Our shilling cannot stop being volatile when we always experience food inflation, a packet of ugali flour costs Sh120 and milk is expensive not because we have genuine shortages but because of cartels that have hijacked the supply side of the economy.

Maize and milk farmers are unable to sell their produce unless at throwaway prices and yet these products are being sold at exorbitant prices in our supermarkets. It’s a dog’s breakfast.

How do you expect to have a strong and stable shilling when, because of insecurity, fewer tourists are coming into the country and bringing in dollars and it is cheaper and safer for a Kenyan family to board a plane and have a nice holiday in Dubai than to take a bus or drive to the South Coast for their vacations?

How do you want a stable shilling when as soon as you get your first million shillings, you want to speculate on some idle land instead of investing in stocks, meaning we have more foreign than domestic investors at the Nairobi Securities Exchange who can walk away any day and increase demand for dollars?
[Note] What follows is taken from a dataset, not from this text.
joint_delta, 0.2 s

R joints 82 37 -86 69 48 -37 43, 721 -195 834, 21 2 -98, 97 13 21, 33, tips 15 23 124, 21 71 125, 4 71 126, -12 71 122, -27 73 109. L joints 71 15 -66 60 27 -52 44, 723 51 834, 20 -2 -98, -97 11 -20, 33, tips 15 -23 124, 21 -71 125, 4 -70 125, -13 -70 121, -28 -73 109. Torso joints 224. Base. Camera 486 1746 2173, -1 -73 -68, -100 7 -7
Even if the government is trying to address these underlying issues, it can only do so much as measures to boost export competitiveness cannot be implemented overnight.

That requires a sustained focus on manufacturing high-end, sophisticated products. So we have three options for now, none very palatable, to stabilise the Kenya shilling in the short-run.
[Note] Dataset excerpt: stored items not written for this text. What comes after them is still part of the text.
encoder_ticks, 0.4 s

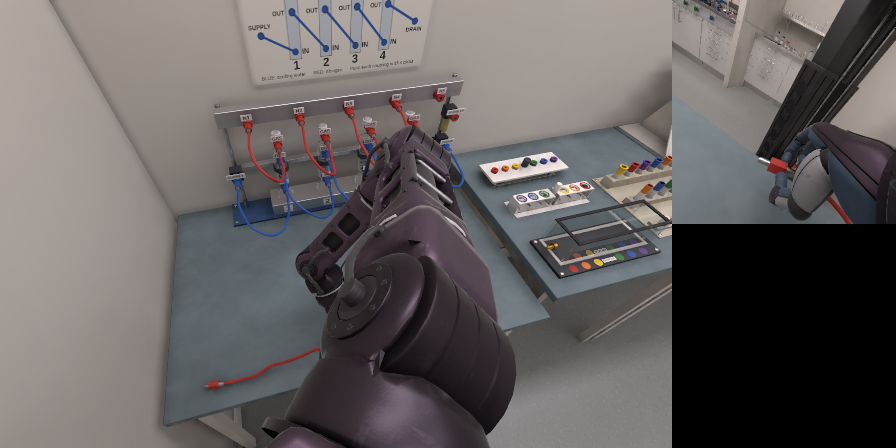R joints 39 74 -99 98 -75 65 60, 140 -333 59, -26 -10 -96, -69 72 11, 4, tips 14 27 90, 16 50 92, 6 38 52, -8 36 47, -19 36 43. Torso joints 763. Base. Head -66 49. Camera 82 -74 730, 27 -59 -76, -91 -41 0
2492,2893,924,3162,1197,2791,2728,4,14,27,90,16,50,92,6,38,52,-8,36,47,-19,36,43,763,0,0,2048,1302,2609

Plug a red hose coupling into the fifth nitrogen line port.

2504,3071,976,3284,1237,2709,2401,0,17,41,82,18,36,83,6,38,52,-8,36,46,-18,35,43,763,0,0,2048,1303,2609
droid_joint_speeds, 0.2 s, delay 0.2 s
The first option is to let the currency fall further and find its bottom, wherever that may be. In most countries a cheaper currency would boost exports and help close the Current Account Deficit (CAD).

But our manufacturing industry is too small to ramp up quickly. So a turnaround in the balance of payments may take time during which investors could panic.
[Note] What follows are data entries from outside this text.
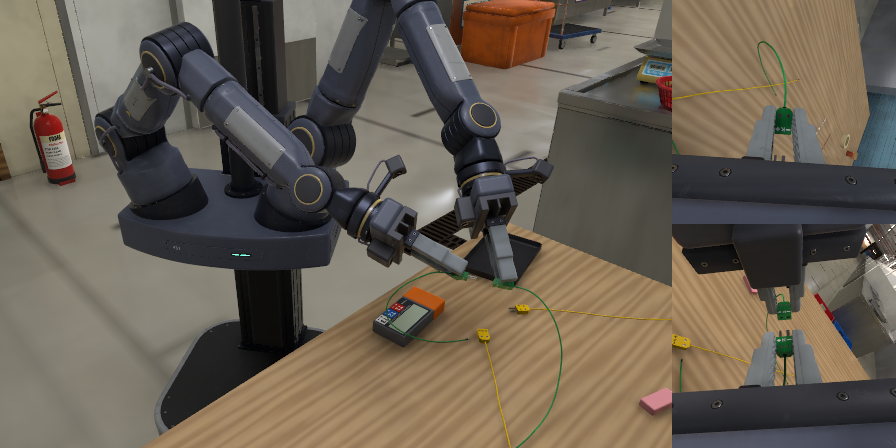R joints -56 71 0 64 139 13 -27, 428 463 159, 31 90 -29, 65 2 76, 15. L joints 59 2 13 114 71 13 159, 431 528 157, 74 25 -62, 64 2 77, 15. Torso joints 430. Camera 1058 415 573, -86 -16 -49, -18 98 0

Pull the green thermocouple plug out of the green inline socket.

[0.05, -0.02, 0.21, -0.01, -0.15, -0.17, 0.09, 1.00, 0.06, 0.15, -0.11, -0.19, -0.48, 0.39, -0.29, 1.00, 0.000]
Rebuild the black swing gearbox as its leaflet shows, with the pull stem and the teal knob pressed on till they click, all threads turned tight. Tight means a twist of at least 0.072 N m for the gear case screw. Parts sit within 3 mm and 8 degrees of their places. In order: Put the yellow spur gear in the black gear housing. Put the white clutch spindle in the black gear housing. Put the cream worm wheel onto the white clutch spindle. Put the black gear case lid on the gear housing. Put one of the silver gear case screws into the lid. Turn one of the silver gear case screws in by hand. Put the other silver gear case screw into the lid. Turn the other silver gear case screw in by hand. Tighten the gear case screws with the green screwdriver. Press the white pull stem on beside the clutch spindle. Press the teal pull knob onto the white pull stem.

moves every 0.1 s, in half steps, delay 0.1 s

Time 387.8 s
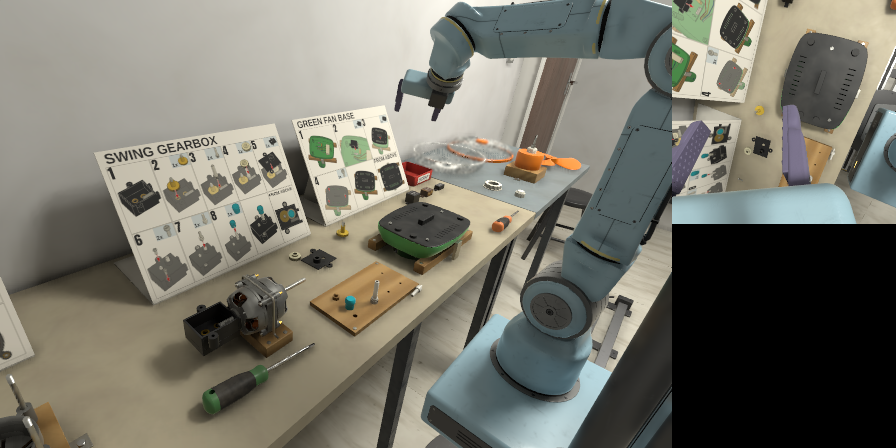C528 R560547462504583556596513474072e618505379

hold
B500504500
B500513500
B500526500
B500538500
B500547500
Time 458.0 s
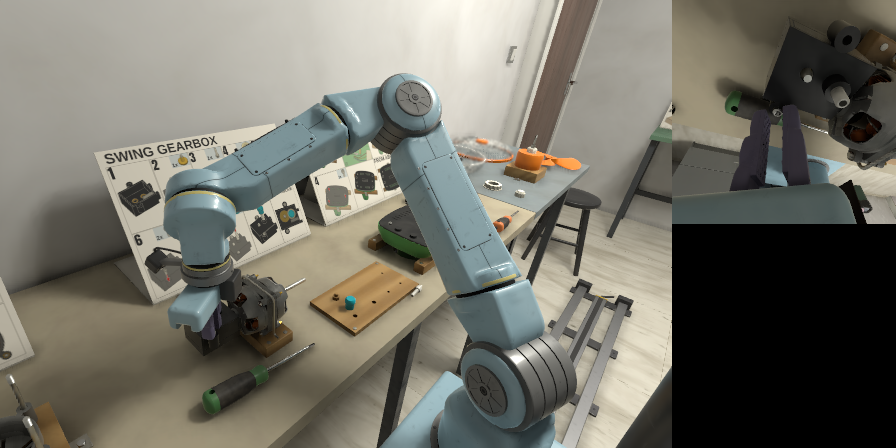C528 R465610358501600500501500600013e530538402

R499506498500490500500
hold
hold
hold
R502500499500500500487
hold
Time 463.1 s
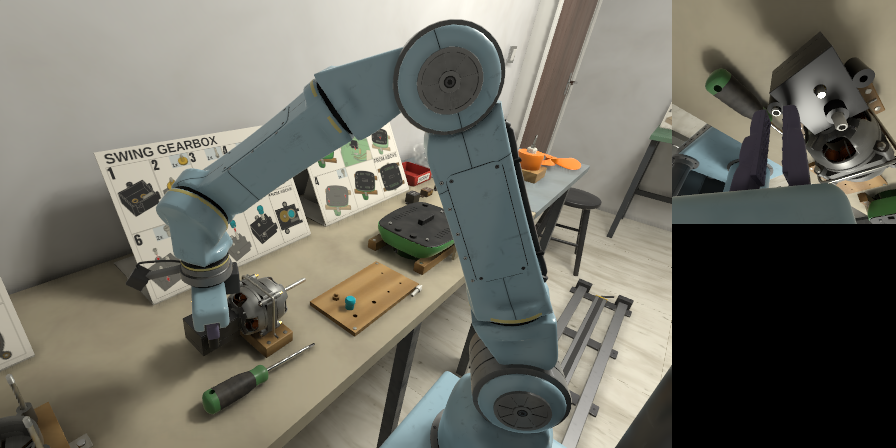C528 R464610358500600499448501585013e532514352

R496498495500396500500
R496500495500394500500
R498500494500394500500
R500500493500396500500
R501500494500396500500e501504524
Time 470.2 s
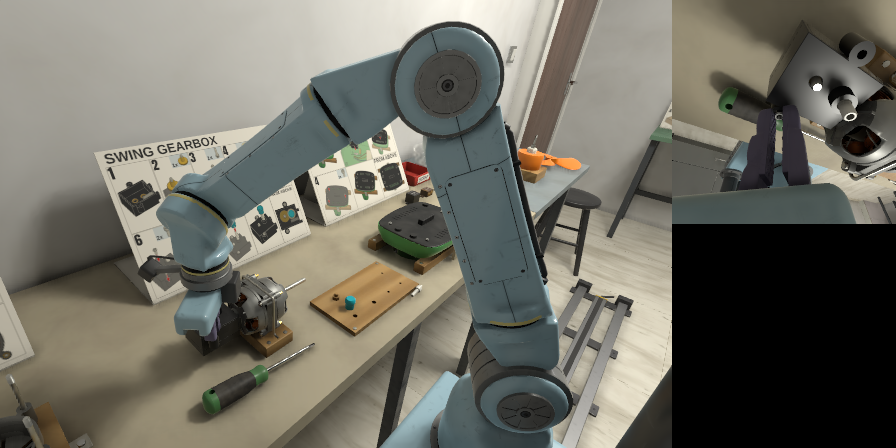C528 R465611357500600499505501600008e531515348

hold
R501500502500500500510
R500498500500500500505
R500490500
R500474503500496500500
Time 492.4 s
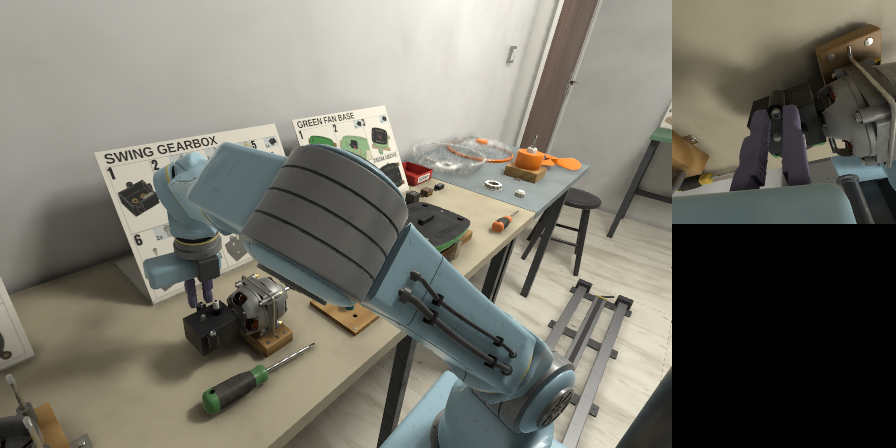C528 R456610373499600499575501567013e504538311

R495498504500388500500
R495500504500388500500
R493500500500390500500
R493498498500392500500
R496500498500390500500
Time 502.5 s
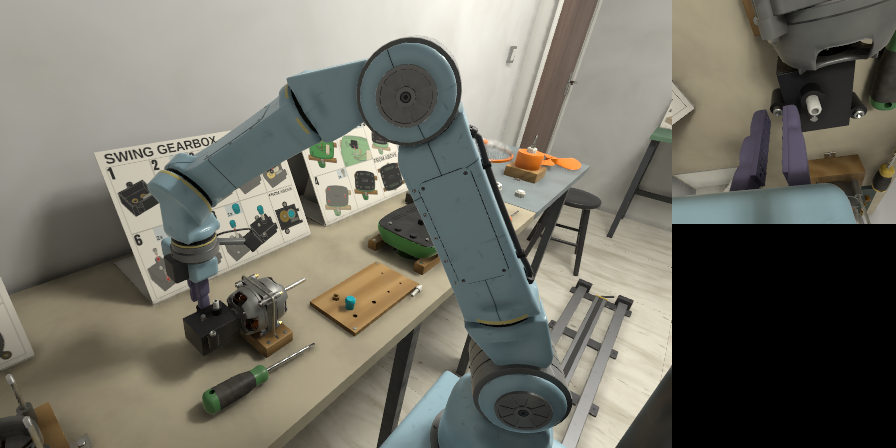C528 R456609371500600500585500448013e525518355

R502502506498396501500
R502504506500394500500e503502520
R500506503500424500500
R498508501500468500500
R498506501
Meanwhile the weaker currency may destabilise the domestic economy by adding to inflation and Wanjiru will definitely suffer.

We also now have a bigger foreign debt component than we had during the Kibaki era and interest payments on foreign debt will become a bigger burden and reduce the amount of funds available for development.

The second option is to increase interest rates to attract more foreign money. The Central Bank of Kenya has already called for an early Monetary Policy Committee (MPC) meeting for next week instead of the scheduled July meeting.

It would be irresponsible if they don’t raise interest rates during this special sitting. But this would further hammer domestic businesses, which are already in poor shape, and probably increase bank bad debts too.

Bad debts are already a worry for the economy, having increased by Sh10.2 billion in the first 3 months of 2015 alone.

We can also already see equity investors starting to worry about corporate earnings and any further pull out of their billions of investments in listed shares will lead to the economy slowing further with rate increases. Add a credit crunch to that and this will make things even worse.

The last option is to lower government borrowing which is expected to be over five per cent of GDP in 2015 and which has stoked excess demand in the last few years, widening the CAD.

The populist political mood and with the Jubilee administration wanting to put runs on the board (sorry those who don’t follow cricket) and engage in massive projects will make big spending cuts difficult.

There is simply no way the administration can cut its way to a smaller deficit. Which means we need more tax revenues. But with a narrow tax base (only a tiny percentage of Kenyans pay income tax) this might mean concentrating tax rises on the formal economy, which is already reeling.

The only lasting solution for the shilling’s problems is to reduce the CAD to a sustainable level, which requires structural solutions. The CBK has very little policy space or instruments to deliver the needed structural solutions.

They fall within the ambit of the government. All CBK can do in the interim is to stabilise the market volatility and that will come at a cost. A big cost!

Mr Wehliye is senior vice president, Financial Risk Management, Riyad Bank, Saudi Arabia.